脳死

昨日の続きのようなコメントである。
昨年、生まれて初めて6時間に渡る全身麻酔での手術を受けた。非常なる不安を抱きながらの手術前の一夜であった。朝一番の、8時くらいからの手術だった。朝に何かをためらわせる時間のまもなく手術室行きの台車に乗せられていくとき、不安を感じる間も無い、ただ慌しいばかりの時間は、考えることをさせず見事としか言うこと無い段取りだった。本当にただ運ばれていくしかなかった切迫感だ。
麻酔を注入しまーす、という声が終わると直ちに、意識は空白となった。夢も何も見ず、ただ10分ほど寝たかなというような、本当に真っ白な空白だった。自分の名前を2度ほど呼ばれただろうか。ぱっと目が覚めた。気持ちのよい目覚めだった。6時間経ったという。驚きだった。
何を言いたいか。
死とは何も無いんだな。あれほどの長時間、何も無いということは、死とは本当に何も無いんだなということだ。これもいいのかもしれない。笑い話のようだが、一生死んでいるのだ。しかし、そこに介在する時間は全く無いが、本当に空白なんだが、そこに時間が無いということは充分に想像できた。
逆に、脳がどんな障害を抱えていようと、極めて一部の組織が電気的活動や、細胞活動を一部で行っていれば、夢なり、思考なりが存在するのではないか思うのだ。それが他の臓器の障害から切り離されていれば、具体的な苦しみや痛みも無く、夢としての苦しみや痛みはあるのであろうが、生き永らえて行けるのではないだろうか。

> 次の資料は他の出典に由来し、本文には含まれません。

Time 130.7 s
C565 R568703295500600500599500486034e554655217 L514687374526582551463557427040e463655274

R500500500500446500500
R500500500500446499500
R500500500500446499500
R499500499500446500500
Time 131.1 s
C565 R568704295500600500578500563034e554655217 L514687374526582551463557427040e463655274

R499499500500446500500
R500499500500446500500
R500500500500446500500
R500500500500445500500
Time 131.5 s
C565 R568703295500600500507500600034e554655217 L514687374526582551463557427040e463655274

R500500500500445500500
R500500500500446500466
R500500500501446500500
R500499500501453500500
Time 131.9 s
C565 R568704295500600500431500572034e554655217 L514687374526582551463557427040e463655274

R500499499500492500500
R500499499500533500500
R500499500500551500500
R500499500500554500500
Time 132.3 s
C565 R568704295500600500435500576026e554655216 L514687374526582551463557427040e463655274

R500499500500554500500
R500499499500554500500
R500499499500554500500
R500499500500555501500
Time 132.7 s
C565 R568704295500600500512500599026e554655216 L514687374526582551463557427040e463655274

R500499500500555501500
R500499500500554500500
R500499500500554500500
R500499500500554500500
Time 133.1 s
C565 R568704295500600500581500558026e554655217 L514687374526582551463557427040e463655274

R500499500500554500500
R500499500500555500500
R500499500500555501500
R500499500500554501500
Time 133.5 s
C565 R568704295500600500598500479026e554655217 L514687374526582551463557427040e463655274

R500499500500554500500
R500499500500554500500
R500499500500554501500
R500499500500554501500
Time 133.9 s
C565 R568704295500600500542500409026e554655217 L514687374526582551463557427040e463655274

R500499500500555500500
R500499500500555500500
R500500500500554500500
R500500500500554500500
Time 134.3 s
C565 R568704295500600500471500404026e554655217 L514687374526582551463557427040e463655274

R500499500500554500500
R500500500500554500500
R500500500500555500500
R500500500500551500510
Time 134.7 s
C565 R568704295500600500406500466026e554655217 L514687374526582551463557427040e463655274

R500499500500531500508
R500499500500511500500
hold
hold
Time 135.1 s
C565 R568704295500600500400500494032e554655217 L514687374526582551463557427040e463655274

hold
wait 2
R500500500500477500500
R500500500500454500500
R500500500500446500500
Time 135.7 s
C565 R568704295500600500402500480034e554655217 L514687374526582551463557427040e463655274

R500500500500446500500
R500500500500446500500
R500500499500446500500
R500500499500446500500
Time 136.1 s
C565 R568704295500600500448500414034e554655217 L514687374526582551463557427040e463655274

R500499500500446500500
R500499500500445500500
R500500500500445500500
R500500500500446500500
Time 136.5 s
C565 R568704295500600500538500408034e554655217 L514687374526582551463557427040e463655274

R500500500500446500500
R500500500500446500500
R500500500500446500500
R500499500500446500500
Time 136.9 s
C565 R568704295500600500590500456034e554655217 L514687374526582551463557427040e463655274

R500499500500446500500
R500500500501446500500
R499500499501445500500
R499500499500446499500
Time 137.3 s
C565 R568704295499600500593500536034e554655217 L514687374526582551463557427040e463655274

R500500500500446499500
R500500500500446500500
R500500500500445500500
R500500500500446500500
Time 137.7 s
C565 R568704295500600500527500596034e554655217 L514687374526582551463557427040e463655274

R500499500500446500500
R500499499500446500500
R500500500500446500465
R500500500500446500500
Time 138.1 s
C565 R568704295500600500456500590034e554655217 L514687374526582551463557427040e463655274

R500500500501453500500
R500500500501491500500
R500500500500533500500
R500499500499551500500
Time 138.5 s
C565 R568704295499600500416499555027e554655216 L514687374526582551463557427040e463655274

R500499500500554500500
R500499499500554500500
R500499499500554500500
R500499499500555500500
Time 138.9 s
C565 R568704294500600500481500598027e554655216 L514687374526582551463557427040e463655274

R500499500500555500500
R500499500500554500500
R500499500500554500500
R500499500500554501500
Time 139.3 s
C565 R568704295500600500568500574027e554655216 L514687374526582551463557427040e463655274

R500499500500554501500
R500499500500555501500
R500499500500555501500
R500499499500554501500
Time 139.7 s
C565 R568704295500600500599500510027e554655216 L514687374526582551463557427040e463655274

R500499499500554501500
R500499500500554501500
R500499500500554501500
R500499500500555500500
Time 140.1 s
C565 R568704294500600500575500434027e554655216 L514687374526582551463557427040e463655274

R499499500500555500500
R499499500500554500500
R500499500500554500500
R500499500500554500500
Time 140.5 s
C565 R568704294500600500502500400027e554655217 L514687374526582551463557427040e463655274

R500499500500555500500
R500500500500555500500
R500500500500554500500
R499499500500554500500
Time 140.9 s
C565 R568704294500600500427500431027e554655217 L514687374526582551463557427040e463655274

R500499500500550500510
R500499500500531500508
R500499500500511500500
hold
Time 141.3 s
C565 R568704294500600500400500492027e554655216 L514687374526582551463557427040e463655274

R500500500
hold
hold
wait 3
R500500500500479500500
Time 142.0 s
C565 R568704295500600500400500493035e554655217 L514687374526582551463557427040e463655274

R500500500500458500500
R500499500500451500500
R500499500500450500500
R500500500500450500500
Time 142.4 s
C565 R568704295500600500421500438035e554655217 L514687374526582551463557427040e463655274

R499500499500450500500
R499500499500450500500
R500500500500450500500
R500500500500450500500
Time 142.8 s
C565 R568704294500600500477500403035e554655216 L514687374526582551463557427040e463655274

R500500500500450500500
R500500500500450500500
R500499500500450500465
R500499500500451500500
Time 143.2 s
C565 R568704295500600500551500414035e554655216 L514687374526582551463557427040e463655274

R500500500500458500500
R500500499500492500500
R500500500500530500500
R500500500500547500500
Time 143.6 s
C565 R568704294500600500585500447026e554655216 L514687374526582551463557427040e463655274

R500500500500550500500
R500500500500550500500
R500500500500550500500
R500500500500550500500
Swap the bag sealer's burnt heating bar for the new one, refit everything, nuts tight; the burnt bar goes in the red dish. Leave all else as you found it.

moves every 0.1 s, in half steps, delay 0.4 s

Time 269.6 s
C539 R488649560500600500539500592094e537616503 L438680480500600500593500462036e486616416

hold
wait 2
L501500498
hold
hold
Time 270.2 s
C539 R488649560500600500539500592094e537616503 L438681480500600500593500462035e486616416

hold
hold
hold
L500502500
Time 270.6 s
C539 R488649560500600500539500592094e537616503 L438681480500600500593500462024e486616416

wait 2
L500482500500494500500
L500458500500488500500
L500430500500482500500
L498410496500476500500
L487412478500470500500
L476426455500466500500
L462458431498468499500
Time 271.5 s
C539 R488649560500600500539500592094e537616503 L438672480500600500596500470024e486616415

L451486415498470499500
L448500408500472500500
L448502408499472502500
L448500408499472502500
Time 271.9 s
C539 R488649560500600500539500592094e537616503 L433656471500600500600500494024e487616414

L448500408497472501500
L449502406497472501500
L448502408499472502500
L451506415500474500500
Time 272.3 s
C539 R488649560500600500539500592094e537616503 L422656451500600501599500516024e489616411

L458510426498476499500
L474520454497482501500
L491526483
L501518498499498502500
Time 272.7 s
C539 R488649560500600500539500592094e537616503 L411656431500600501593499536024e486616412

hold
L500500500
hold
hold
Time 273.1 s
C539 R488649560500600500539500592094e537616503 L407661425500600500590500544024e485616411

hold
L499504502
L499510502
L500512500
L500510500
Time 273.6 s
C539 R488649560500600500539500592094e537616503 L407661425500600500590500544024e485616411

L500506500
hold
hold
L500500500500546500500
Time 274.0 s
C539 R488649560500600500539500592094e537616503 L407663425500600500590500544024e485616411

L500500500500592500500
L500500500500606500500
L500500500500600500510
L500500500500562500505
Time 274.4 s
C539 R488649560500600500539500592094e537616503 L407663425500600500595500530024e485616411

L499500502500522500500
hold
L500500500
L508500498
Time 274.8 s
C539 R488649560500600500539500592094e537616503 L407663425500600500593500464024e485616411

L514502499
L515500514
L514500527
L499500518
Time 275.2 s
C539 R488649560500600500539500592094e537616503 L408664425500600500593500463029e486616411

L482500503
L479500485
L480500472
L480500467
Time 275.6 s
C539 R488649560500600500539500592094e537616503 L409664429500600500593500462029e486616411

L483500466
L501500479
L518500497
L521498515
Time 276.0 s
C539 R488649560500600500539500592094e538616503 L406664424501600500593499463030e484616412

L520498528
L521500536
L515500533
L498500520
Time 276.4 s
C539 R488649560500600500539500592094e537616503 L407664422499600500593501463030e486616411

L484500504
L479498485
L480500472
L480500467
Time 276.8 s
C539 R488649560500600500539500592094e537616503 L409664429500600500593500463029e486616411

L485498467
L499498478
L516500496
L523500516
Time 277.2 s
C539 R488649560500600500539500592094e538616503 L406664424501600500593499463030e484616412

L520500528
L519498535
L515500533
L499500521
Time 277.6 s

脳に流れる血流が微小であったりゆっくりだったとすれば、ひょっとすると時間は大層ゆっくり流れているのかもしれない。でももう現実の時間などは全く関係が無い。そこは自分だけの時間であり、夢の中だけの世界であり現実の世界との時間の同期などは必要も無い。
こんなことを考えていると、脳だけの保存で生命を永らえる方法ということもありうるのではないかと思わせられる。他の臓器が必要な人には、存分に臓器が供給でき分け与えられ、臓器の障害による現実の世界での充分なる生存は更に進化し、老化とともに生命を全うしようとする段階に入ると脳だけの生存による精神的生存が保たれる。そんな時代が来るのではないか。
今の脳死と臓器提供で盛んに議論されていることは逆に、脳を生かすための臓器が切り離される。
どこかSFの世界のようだが、一生夢だけで過ごせる世界は、孤独ではあるが、意識は連続し、過去の記憶がある範囲だけではあるが、充分にその中で楽しめる一生が送れるののではなかろうか。
これはあくまで、少々の焼酎のお湯割りの酔いの世界で考えたことではなく、これまで数十年間考え続けてきたことであり、手術を受けたことによる脳の停止による空白で、その考えが補強できたことからコメントしたものである。